Ricardo Baeza-Yates is Director of Research at the Institute for Experiential AI of Northeastern University. Before, he was VP of Research at Yahoo Labs, based in Barcelona, Spain, and later in Sunnyvale, California, from 2006 to 2016. He is co-author of the best-seller Modern Information Retrieval textbook published by Addison-Wesley in 1999 and 2011 (2nd ed), that won the ASIST 2012 Book of the Year award. From 2002 to 2004 he was elected to the Board of Governors of the IEEE Computer Society and between 2012 and 2016 was elected for the ACM Council. In 2009 he was named ACM Fellow and in 2011 IEEE Fellow, among other awards and distinctions. He obtained a Ph.D. in CS from the University of Waterloo, Canada, in 1989, and his areas of expertise are web search and data mining, information retrieval, bias on AI, data science and algorithms in general.
In this talk I’ll present an overview of the challenges and opportunities for applying data mining and machine learning for tasks in personalized health, including the role of semantics. In particular, I’ll focus on the task of healthy recipe recommendation via the use of knowledge graphs, as well as generating summaries from personal health data, highlighting our work within the RPI-IBM Health Empowerment by Analytics, Learning, and Semantics (HEALS) project.

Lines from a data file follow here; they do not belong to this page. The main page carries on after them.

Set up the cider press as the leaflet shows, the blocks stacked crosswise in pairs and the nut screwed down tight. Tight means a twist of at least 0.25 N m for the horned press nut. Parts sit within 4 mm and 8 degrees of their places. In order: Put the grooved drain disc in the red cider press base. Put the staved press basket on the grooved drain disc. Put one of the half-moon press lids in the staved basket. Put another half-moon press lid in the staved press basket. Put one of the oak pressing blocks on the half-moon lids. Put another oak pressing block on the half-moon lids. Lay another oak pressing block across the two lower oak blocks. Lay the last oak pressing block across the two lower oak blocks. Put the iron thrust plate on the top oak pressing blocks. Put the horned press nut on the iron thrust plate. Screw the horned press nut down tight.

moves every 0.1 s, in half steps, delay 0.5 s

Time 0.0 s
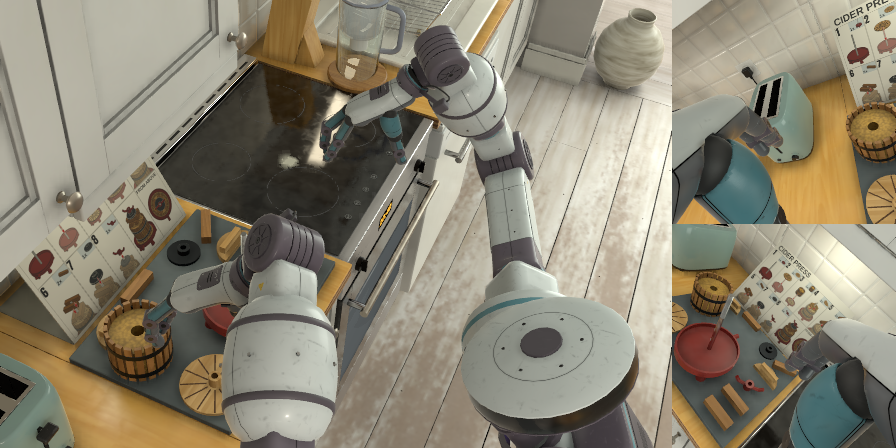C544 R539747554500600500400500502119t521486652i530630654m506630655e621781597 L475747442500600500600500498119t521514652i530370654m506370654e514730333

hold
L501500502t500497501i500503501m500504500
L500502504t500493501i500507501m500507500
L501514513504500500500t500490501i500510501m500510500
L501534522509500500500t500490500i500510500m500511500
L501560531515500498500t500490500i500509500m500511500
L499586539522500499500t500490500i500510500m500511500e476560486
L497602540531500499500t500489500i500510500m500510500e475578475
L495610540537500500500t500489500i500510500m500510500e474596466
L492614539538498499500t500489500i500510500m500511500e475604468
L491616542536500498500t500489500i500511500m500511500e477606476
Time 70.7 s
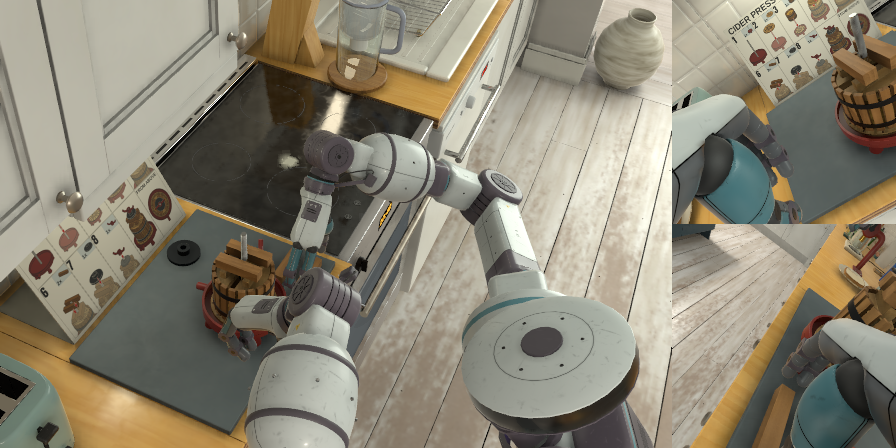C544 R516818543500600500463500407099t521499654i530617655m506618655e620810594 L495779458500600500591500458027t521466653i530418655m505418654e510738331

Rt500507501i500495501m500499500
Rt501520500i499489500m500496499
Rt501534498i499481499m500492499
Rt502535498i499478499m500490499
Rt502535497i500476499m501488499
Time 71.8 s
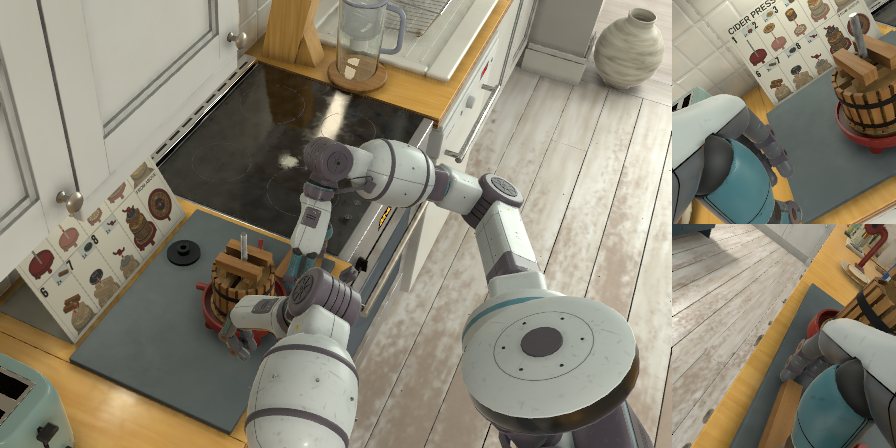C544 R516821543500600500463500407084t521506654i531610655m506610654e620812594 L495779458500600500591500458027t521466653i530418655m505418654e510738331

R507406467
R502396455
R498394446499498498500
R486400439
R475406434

Mohammed J. Zaki is a Professor and Department Head of Computer Science at RPI. He received his Ph.D. degree in computer science from the University of Rochester in 1998. His research interests focus novel data mining and machine learning techniques, particularly for learning from graph structured and textual data, with applications in bioinformatics, personal health and financial analytics. He has around 300 publications (and 6 patents), including the Data Mining and Machine Learning textbook (2nd Edition, Cambridge University Press, 2020). He founded the BIOKDD Workshop, and recently served as PC chair for CIKM’22. He currently serves on the Board of Directors for ACM SIGKDD. He was a recipient of the NSF and DOE Career Awards. He is a Fellow of the IEEE, a Fellow of the ACM, and a Fellow of the AAAS.